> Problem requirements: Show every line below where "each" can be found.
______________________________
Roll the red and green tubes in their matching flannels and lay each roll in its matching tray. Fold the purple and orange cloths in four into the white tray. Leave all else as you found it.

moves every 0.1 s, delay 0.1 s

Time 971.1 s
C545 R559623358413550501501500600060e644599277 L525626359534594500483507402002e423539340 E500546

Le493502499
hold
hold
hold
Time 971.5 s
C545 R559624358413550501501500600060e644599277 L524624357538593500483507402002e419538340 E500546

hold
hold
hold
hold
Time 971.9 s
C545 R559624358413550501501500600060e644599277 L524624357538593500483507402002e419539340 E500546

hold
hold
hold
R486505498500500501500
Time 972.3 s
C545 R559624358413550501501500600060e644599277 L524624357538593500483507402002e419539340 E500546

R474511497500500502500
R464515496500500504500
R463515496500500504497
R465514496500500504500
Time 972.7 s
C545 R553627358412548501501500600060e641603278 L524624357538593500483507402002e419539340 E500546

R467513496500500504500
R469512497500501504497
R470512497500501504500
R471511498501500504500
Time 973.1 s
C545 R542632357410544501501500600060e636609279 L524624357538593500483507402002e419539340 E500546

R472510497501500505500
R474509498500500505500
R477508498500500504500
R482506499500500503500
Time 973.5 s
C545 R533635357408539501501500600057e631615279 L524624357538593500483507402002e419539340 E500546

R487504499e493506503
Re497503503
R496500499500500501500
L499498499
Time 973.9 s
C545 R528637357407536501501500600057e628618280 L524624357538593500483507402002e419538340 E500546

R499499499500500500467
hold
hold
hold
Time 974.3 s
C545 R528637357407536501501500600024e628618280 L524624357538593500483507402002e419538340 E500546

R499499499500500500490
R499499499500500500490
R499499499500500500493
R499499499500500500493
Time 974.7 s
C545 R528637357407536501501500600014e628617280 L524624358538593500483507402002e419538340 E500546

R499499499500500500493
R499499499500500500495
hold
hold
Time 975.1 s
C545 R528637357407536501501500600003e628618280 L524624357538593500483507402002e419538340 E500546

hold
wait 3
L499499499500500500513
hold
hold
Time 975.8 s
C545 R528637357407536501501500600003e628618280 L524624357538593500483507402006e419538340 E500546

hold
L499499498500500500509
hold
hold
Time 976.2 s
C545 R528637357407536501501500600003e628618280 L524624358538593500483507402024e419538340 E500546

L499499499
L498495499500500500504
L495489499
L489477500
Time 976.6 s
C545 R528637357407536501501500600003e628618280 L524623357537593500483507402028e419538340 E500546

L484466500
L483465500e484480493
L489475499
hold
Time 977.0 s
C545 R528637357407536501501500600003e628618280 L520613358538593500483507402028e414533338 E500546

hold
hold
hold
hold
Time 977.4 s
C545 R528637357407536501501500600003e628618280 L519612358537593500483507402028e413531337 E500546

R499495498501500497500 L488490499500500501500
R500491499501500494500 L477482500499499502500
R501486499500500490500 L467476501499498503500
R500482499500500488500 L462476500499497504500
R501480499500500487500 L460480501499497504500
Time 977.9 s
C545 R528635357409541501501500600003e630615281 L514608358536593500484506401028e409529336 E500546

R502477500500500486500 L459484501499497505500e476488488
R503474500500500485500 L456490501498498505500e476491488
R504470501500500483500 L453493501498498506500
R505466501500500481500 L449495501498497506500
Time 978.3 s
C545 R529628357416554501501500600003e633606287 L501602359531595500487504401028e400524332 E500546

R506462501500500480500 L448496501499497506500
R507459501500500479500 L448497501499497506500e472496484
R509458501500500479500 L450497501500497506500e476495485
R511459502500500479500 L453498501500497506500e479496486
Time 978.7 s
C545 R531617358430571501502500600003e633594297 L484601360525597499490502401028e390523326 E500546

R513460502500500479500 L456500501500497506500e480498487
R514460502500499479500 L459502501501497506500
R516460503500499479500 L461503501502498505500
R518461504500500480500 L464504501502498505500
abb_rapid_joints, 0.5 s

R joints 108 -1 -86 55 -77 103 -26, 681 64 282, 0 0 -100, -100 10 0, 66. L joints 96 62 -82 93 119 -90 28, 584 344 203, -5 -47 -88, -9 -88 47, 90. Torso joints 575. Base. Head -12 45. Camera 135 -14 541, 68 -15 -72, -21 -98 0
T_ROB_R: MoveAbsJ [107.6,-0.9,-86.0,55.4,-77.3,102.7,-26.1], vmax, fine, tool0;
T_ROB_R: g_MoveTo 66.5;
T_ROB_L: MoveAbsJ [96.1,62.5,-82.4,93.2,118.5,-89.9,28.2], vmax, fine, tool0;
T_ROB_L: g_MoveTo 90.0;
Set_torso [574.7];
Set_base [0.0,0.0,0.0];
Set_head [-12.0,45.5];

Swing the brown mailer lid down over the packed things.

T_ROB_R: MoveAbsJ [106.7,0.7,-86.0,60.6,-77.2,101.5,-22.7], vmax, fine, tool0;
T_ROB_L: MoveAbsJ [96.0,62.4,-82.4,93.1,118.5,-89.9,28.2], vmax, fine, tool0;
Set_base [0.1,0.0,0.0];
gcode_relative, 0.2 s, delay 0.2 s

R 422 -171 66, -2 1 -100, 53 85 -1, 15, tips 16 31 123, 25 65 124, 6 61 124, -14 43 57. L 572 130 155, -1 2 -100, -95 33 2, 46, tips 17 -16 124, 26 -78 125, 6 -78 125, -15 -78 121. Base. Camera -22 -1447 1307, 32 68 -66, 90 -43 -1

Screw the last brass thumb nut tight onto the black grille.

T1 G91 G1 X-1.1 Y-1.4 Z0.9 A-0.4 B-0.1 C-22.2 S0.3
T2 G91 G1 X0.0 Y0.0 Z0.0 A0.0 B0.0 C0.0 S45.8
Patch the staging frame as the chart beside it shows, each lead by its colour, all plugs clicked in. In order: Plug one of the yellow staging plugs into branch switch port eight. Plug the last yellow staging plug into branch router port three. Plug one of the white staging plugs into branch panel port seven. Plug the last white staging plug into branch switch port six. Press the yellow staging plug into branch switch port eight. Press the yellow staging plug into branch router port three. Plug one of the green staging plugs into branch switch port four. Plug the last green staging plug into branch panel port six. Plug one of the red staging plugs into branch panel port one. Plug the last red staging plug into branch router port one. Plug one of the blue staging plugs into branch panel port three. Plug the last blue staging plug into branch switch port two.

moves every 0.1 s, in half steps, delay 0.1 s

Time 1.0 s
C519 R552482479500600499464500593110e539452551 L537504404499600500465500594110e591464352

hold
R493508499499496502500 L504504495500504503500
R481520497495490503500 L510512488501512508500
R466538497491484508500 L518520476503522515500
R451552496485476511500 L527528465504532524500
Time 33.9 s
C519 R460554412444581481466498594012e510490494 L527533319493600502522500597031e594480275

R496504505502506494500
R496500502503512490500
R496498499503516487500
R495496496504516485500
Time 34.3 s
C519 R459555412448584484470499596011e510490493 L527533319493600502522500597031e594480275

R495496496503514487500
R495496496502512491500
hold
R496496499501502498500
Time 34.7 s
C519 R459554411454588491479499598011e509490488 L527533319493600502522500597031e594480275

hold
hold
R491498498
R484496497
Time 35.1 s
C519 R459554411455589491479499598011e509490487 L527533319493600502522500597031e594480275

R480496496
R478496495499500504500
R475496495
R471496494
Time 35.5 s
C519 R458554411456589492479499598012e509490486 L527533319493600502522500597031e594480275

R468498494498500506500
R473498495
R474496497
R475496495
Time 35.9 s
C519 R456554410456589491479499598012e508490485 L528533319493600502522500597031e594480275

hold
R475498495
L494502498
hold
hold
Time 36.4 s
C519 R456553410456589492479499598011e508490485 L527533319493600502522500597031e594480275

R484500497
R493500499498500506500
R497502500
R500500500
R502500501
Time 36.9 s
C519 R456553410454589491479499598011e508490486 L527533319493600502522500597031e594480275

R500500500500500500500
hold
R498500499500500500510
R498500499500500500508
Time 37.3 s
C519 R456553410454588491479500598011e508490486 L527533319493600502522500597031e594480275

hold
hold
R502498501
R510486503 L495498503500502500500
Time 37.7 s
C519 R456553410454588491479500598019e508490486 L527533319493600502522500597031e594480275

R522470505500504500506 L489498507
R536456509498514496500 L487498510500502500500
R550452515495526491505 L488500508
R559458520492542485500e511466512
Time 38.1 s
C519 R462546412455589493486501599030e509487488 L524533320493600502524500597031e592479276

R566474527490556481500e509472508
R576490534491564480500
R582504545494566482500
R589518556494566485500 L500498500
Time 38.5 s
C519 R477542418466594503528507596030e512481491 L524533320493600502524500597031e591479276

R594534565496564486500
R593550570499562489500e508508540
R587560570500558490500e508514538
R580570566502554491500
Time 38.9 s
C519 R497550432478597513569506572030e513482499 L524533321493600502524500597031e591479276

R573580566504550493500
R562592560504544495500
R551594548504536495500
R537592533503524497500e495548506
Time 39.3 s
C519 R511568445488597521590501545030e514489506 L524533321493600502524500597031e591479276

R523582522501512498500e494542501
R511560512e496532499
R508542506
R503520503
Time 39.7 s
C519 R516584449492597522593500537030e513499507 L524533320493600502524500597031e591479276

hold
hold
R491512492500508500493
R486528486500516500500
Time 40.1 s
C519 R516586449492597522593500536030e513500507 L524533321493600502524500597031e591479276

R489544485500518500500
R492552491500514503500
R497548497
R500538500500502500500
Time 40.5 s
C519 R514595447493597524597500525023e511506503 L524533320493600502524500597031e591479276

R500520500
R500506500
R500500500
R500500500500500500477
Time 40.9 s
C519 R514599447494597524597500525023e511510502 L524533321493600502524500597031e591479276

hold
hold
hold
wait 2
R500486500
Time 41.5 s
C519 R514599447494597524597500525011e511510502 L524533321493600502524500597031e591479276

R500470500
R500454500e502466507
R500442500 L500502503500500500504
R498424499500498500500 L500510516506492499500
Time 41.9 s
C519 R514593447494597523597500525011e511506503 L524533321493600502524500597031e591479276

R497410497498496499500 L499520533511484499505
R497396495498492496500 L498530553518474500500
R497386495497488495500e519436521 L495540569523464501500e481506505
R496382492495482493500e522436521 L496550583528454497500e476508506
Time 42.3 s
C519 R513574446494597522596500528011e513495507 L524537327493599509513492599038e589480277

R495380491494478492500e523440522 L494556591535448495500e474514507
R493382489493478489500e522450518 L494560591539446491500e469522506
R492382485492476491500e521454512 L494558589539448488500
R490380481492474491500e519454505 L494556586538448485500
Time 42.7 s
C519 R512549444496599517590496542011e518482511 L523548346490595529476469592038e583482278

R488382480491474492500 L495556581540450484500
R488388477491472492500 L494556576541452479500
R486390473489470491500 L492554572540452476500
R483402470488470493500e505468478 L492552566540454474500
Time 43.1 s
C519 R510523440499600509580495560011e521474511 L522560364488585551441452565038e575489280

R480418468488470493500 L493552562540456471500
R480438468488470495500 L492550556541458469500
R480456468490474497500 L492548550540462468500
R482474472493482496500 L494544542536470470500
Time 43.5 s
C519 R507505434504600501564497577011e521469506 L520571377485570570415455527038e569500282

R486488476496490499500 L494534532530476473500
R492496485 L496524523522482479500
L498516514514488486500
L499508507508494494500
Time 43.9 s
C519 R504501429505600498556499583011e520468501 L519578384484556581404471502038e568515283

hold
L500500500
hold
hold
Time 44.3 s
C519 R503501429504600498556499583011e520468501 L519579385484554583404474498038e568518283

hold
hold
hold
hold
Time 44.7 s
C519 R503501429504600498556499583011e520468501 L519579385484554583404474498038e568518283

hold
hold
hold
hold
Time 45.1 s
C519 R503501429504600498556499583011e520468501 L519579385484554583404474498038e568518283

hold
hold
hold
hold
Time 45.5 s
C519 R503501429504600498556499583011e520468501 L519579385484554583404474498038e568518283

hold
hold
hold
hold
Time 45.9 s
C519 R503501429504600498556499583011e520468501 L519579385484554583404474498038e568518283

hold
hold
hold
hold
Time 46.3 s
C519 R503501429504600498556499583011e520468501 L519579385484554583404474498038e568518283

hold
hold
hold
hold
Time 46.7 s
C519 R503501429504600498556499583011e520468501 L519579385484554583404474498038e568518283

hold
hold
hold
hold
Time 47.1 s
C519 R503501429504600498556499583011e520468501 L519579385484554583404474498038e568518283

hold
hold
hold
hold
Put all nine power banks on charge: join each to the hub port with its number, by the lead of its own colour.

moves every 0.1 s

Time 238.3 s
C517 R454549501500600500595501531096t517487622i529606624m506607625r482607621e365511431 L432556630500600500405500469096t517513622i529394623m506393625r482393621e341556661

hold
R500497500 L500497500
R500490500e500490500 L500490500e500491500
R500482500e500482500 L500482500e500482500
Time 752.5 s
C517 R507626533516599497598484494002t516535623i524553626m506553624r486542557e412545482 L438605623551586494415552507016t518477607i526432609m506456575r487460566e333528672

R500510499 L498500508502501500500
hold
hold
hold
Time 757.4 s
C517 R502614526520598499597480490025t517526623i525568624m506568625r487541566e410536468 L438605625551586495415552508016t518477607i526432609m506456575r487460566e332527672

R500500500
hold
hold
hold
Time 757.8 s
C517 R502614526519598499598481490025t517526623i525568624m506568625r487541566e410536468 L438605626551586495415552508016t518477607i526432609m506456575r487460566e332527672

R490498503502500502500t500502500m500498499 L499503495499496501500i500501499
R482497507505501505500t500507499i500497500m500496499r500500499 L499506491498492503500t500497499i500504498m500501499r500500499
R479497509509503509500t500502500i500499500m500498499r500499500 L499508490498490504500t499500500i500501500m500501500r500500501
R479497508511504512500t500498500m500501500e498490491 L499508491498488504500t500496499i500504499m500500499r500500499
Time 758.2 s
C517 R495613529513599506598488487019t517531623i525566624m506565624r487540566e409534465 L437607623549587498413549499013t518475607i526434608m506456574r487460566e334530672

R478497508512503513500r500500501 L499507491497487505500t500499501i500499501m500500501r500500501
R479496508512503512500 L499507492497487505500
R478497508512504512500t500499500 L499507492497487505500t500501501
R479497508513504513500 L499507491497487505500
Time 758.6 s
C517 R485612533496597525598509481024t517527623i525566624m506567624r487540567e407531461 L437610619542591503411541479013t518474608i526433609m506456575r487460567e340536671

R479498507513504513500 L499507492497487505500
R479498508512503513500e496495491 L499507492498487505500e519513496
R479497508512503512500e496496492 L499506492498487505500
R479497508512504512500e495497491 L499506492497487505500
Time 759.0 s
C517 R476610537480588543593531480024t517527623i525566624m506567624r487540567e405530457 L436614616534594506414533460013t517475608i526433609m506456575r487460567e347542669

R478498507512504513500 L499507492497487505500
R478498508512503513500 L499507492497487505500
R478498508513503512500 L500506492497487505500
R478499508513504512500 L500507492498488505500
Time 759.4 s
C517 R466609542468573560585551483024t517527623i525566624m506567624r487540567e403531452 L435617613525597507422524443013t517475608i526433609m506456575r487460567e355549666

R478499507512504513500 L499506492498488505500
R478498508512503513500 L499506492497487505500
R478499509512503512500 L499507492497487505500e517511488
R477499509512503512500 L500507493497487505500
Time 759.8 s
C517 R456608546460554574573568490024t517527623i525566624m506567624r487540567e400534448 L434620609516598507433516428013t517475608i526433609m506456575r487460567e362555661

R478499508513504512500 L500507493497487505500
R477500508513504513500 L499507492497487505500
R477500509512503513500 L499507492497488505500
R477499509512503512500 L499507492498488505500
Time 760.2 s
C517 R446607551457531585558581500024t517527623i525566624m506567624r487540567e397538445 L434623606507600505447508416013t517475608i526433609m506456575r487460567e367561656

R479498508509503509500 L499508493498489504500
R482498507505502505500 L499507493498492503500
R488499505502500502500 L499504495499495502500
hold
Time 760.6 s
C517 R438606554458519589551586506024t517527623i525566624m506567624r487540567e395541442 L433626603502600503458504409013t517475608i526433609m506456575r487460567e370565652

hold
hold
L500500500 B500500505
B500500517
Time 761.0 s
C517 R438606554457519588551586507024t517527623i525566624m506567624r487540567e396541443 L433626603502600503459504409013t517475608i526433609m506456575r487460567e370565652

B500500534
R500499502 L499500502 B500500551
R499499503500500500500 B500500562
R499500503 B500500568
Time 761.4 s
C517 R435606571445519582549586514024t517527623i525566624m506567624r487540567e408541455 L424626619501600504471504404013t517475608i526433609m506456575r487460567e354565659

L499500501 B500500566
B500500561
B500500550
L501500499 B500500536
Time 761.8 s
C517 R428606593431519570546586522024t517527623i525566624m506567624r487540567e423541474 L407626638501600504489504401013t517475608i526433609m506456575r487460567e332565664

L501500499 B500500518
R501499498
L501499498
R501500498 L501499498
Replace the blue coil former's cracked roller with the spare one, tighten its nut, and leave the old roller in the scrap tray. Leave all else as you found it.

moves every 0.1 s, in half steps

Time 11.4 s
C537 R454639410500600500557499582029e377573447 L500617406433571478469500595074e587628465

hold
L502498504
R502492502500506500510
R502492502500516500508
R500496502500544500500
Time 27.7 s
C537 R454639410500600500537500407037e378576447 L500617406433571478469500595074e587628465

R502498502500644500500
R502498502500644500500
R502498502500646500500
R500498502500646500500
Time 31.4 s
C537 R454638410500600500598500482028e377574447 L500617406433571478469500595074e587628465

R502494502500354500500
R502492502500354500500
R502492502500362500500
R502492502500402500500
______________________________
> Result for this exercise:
Roll the red and green tubes in their matching flannels and lay each roll in its matching tray. Fold the purple and orange cloths in four into the white tray. Leave all else as you found it.
Patch the staging frame as the chart beside it shows, each lead by its colour, all plugs clicked in. In order: Plug one of the yellow staging plugs into branch switch port eight. Plug the last yellow staging plug into branch router port three. Plug one of the white staging plugs into branch panel port seven. Plug the last white staging plug into branch switch port six. Press the yellow staging plug into branch switch port eight. Press the yellow staging plug into branch router port three. Plug one of the green staging plugs into branch switch port four. Plug the last green staging plug into branch panel port six. Plug one of the red staging plugs into branch panel port one. Plug the last red staging plug into branch router port one. Plug one of the blue staging plugs into branch panel port three. Plug the last blue staging plug into branch switch port two.
Put all nine power banks on charge: join each to the hub port with its number, by the lead of its own colour.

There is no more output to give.